I have heard that there is a term for words like scapegoat, i.e. words that are translated directly from another language into English, but do not make literal sense out of their original cultural/linguistic origin.

What is the term for words like these?

  • Won't mistranslation (as a count noun) do here? ('[scape + goat (translation of Hebrew 'ēz 'ōzēl, goat that escapes, misreading of 'ăzā'zēl, Azazel).]) {AHDEL} Commented Aug 25, 2015 at 21:45
  • Not quite the same, but idioms are often specific to individual languages. 40 brilliant idioms that simply can’t be translated literally is worth a look just for: German idiom: "Ich verstehe nur Bahnhof." Literal translation: “I only understand the train station.” Commented Aug 25, 2015 at 22:07
  • Related:- english.stackexchange.com/questions/13686/… Commented Aug 25, 2015 at 22:29
  • There are definitely phrases like the ones mentioned by Edwin Ashworth that do not make sense if translated literally from their original languages and that is perhaps why they are not used in English.
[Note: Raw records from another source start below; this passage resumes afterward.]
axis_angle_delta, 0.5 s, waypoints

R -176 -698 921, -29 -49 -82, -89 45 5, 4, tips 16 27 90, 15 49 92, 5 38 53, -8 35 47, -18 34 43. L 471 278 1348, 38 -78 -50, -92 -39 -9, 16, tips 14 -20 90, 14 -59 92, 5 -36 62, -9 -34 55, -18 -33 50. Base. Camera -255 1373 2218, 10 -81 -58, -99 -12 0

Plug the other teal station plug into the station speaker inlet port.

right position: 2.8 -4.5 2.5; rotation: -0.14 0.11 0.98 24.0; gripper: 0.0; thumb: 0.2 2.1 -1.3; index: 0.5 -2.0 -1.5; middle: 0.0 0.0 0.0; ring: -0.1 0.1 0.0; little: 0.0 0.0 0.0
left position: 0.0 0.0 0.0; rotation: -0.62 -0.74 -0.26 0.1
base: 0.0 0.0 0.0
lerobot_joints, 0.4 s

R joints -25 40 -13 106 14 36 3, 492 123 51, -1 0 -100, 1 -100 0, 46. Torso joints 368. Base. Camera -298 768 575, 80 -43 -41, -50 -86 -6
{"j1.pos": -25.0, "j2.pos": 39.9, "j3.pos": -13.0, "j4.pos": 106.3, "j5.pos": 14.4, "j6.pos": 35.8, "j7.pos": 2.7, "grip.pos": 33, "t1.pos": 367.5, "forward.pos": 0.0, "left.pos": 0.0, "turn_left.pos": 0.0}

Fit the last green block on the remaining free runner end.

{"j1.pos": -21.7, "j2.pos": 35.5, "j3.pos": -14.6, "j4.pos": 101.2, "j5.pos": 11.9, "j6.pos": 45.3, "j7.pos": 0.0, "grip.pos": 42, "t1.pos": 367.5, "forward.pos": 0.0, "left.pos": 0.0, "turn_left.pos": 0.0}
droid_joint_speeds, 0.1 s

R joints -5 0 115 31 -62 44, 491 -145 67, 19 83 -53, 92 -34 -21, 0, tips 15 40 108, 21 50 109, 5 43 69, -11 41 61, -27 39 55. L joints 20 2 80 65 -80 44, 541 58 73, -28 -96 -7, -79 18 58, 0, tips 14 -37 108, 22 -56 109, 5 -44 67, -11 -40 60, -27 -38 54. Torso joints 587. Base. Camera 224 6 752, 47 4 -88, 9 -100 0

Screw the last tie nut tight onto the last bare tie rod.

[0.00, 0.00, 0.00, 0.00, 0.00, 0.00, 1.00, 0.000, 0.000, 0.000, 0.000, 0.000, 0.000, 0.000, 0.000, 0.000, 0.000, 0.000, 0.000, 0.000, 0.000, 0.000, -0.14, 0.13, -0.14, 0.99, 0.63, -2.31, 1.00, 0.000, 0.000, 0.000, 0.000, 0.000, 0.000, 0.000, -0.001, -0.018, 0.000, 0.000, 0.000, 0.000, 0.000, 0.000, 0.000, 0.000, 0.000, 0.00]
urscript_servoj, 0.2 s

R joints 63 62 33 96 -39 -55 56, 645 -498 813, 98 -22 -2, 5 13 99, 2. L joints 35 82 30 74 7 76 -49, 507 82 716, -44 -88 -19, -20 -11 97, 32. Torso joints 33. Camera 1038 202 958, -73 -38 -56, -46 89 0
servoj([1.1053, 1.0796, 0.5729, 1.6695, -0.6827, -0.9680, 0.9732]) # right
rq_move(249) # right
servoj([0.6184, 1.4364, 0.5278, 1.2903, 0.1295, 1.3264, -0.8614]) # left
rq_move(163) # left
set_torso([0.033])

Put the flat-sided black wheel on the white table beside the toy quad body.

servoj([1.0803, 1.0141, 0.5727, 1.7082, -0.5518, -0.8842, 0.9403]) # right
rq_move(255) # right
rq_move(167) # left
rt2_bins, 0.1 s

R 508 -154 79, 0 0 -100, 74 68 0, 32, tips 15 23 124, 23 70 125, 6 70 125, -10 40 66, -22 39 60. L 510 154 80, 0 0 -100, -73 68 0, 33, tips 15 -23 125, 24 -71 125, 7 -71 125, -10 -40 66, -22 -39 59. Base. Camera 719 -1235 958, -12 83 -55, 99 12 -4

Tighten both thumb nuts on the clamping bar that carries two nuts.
There are also phrases like the ones in the related question referenced by chasly but those phrases can be translated literally and understood. Scapegoat only makes sense if you understand that it was being used to absolve people of their sins by throwing it off a cliff. Without the Jewish context the literal etymology of the word is meaningless.
    – SophArch
    Commented Aug 25, 2015 at 22:40

1 Answer 1


Often the terms calque and loan translation are used. The latter is preferable as there are different types of calques.

Please see Wikipedia on these terms.